UM GRANDE GAROTO (About a boy, 2002, Universal Pictures, 101min) Direção: Chris Weitz, Paul Weitz. Roteiro: Peter Hedges, Chris Weitz, Paul Weitz, romance de Nick Hornby. Fotografia: Remi Adefarasin. Montagem: Nick Moore. Música: Badly Drawn Boy. Figurino: Joanna Johnston. Direção de arte/cenários: Jim Clay/John Bush. Produção executiva: Lynn Harris, Nick Hornby. Produção: Tim Bevan, Eric Fellner, Robert De Niro, Brad Epstein,Jane Rosenthal. Elenco: Hugh Grant, Toni Colette, Nicholas Hoult, Rachel Weisz, Natalia Tena. Estreia: 08/5/02
Indicado ao Oscar de Roteiro Adaptado
"Todo homem é uma ilha. Eu sou Ibiza!" Assim se descreve Will Freeman, protagonista de "Um grande garoto", mais uma obra de Nick Hornby adaptada para o cinema, depois do pouco visto "Febre de bola" e do (merecidamente) cultuado "Alta fidelidade". Levado para as telas pelas mãos dos irmãos Chris e Paul Weitz - cujo passado inclui o infame mas imensamente popular "American pie" - o romance que fala da amizade inesperada entre Freeman - um solteirão convicto, rico e superficial - e o pré-adolescente Marcus Brewer- deslocado, solitário e desajustado - transformou-se em um filme legitimamente engraçado, surpreendentemente delicado e melhor ainda, palatável a todos os tipos de plateia.

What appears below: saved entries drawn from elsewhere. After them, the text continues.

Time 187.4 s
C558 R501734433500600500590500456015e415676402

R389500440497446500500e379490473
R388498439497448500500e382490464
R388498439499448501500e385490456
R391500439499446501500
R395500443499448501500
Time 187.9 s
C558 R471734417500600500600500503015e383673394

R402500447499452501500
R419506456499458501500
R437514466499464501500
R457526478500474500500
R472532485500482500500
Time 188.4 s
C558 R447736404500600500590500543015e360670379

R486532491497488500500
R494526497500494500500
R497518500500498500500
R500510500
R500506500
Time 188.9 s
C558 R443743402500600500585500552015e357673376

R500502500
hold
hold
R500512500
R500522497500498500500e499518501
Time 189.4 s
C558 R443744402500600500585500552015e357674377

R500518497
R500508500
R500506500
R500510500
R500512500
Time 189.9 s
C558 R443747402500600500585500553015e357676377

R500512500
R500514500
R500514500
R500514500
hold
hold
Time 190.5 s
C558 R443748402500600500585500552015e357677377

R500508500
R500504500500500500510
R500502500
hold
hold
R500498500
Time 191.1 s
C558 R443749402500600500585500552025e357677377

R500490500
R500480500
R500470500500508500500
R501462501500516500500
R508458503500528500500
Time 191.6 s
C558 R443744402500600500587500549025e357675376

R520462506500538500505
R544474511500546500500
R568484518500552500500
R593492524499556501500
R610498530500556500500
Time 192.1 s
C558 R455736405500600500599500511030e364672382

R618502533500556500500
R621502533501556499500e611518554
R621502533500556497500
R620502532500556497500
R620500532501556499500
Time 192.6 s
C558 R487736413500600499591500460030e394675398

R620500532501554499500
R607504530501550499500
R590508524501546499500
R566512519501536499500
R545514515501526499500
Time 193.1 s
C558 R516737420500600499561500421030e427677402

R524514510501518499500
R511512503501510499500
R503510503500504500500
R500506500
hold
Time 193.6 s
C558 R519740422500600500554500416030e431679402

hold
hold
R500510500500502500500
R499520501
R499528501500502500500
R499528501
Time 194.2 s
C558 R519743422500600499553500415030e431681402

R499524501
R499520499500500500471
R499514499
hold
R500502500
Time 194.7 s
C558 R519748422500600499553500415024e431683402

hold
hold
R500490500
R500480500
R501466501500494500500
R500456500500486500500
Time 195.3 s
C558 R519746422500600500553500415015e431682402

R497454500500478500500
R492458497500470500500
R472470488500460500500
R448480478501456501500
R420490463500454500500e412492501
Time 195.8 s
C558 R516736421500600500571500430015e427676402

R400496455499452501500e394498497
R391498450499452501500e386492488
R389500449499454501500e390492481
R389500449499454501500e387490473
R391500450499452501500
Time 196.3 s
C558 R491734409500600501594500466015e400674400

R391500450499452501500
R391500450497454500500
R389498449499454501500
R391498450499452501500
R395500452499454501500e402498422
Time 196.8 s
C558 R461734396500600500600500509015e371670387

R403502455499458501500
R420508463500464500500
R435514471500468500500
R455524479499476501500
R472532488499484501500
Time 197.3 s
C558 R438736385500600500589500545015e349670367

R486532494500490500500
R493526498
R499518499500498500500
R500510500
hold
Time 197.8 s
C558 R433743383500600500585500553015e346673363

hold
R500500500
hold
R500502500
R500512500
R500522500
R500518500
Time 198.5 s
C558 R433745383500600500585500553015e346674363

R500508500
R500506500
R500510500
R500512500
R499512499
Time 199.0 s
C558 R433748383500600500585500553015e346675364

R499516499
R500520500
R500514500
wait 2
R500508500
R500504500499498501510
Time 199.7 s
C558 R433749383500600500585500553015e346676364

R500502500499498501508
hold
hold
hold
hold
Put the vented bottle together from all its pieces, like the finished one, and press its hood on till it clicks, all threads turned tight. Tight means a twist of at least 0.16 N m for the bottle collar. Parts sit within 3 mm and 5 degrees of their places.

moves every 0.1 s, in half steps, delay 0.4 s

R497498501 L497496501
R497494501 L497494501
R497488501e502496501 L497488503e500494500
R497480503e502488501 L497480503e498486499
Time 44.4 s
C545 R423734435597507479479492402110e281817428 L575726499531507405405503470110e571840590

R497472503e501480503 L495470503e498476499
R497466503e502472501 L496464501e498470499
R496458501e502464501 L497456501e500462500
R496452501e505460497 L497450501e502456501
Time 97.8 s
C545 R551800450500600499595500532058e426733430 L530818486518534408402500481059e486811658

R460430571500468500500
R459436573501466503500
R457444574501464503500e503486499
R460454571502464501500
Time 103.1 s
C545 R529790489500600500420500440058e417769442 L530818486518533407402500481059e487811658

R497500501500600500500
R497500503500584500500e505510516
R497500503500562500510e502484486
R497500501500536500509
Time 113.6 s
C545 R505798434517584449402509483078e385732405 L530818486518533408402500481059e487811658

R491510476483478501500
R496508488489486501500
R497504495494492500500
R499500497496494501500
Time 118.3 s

Will Freeman é um bon-vivant que passa seus dias dedicando-se à pessoa que mais ama no mundo: ele mesmo. Vivendo dos direitos autorais de uma canção natalina composta por seu falecido pai, Freeman é também um mulherengo incorrigível, incapaz de envolver-se em um relacionamento sério (mais por opção do que por qualquer outro motivo). Quando o filme começa, ele tem a brilhante ideia de frequentar clubes de mães solteiras (ou abandonadas), com o objetivo de encontrar sexo fácil. O que poderia ser divertido, porém, torna-se mais complicado quando, durante um passeio dominical, ele trava conhecimento com Marcus (Nicholas Hoult), o filho da amiga de uma paquera. A mãe de Marcus, Fiona (Toni Colette, sempre competente), é depressiva com tendências suicidas e o jovem vê em Freeman a figura paterna que nunca teve. Chantageando-o após descobrir suas mentiras para conquistar as mulheres do clube, Marcus passa a frequentar o apartamento descolado de Will, que aos poucos inicia um processo de amadurecimento e conexão com o menino e sua mãe. Quando se apaixona por Rachel (Rachel Weisz), o eterno solitário percebe de vez que "ilhas fazem parte de arquipélagos".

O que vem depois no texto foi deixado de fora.